Re: [PATCH] mm: zswap: multiple zpool support

From: Johannes Weiner
Date: Fri Jun 02 2023 - 12:49:52 EST


On Thu, Jun 01, 2023 at 10:51:39AM -0700, Yosry Ahmed wrote:
> On Thu, Jun 1, 2023 at 8:58 AM Johannes Weiner <hannes@xxxxxxxxxxx> wrote:
> > On Wed, May 31, 2023 at 02:29:11AM +0000, Yosry Ahmed wrote:
> > > +config ZSWAP_NR_ZPOOLS_ORDER
> > > + int "Number of zpools in zswap, as power of 2"
> > > + default 0
> > > + depends on ZSWAP
> > > + help
> > > + This options determines the number of zpools to use for zswap, it
> > > + will be 1 << CONFIG_ZSWAP_NR_ZPOOLS_ORDER.
> > > +
> > > + Having multiple zpools helps with concurrency and lock contention
> > > + on the swap in and swap out paths, but uses a little bit of extra
> > > + space.
> >
> > This is nearly impossible for a user, let alone a distribution, to
> > answer adequately.
> >
> > The optimal value needs to be found empirically. And it varies heavily
> > not just by workload but by implementation changes. If we make changes
> > to the lock holding time or redo the data structures, a previously
> > chosen value might no longer be a net positive, and even be harmful.
>
> Yeah, I agree that this can only be tuned empirically, but there is a
> real benefit to tuning it, at least in our experience. I imagined
> having the config option with a default of 0 gives those who want to
> tune it the option, while not messing with users that do not care.

Realistically, how many users besides you will be able to do this
tuning and benefit from this?

> > Architecturally, the pool scoping and the interaction with zswap_tree
> > is currently a mess. We're aware of lifetime bugs, where swapoff kills
> > the tree but the pool still exists with entries making dead references
> > e.g. We likely need to rearchitect this in the near future - maybe tie
> > pools to trees to begin with.
> >
> > (I'm assuming you're already using multiple swap files to avoid tree
> > lock contention, because it has the same scope as the pool otherwise.)
> >
> > Such changes quickly invalidate any settings the user or distro might
> > make here. Exposing the implementation detail of the pools might even
> > get in the way of fixing bugs and cleaning up the architecture.
>
> I was under the impression that config options are not very stable.
> IOW, if we fix the lock contention on an architectural level, and
> there is no more benefit to tuning the number of zpools per zswap
> pool, we can remove the config option. Is this incorrect?
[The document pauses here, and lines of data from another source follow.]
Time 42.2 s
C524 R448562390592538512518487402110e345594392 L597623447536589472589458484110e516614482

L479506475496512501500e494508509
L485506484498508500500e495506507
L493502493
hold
The problem is that it complicates the code for everybody, for the
benefit of a likely very small set of users - who have now opted out
of any need for making the code better.

And we have to keep this, and work around it, until things work for
thosee users who have no incentive to address the underlying issues.
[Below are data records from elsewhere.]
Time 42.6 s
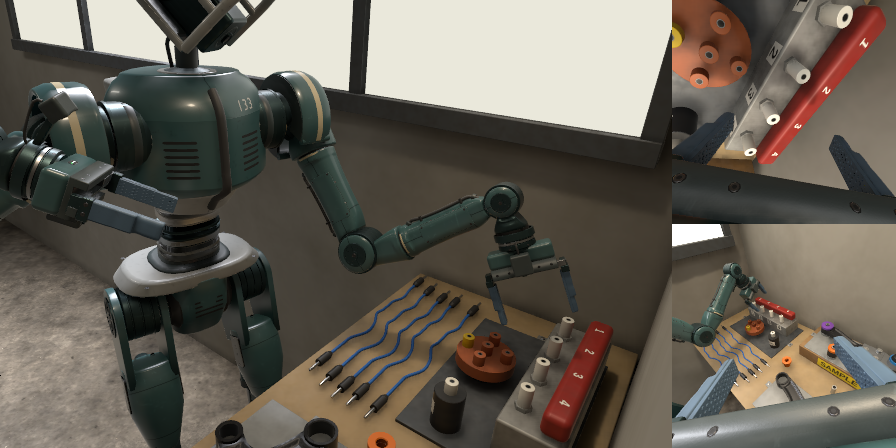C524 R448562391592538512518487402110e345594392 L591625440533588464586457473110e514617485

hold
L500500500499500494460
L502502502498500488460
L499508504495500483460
That's difficult to justify.

> > I don't think this patch is ready for primetime. A user build time
> > setting is not appropriate for an optimization that is heavily tied to
> > implementation details and workload dynamics.
>
> What would you suggest instead? We do find value in having multiple
> zpools, at least for the current architecture.

I think it makes sense to look closer at the lock contention, and
whether this can be improved more generically.
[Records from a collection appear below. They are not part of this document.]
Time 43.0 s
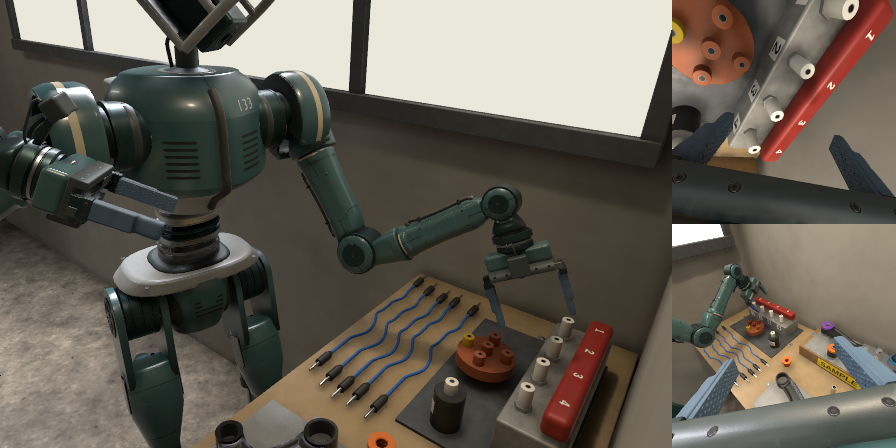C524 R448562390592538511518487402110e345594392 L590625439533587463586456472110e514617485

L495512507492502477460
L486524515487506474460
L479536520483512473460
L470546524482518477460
zbud and z3fold don't have a lock in the ->map callback that heavily
shows in the profile in your changelog. Is this zsmalloc specific?

If so, looking more closely at zsmalloc locking makes more sense. Is a
lockless implementation feasible? Can we do rw-locking against
zs_compact() to allow concurrency in zs_map_object()?

This would benefit everybody, even zram users.

Again, what about the zswap_tree.lock and swap_info_struct.lock?
They're the same scope unless you use multiple swap files. Would it
make sense to tie pools to trees, so that using multiple swapfiles for
concurrency purposes also implies this optimization?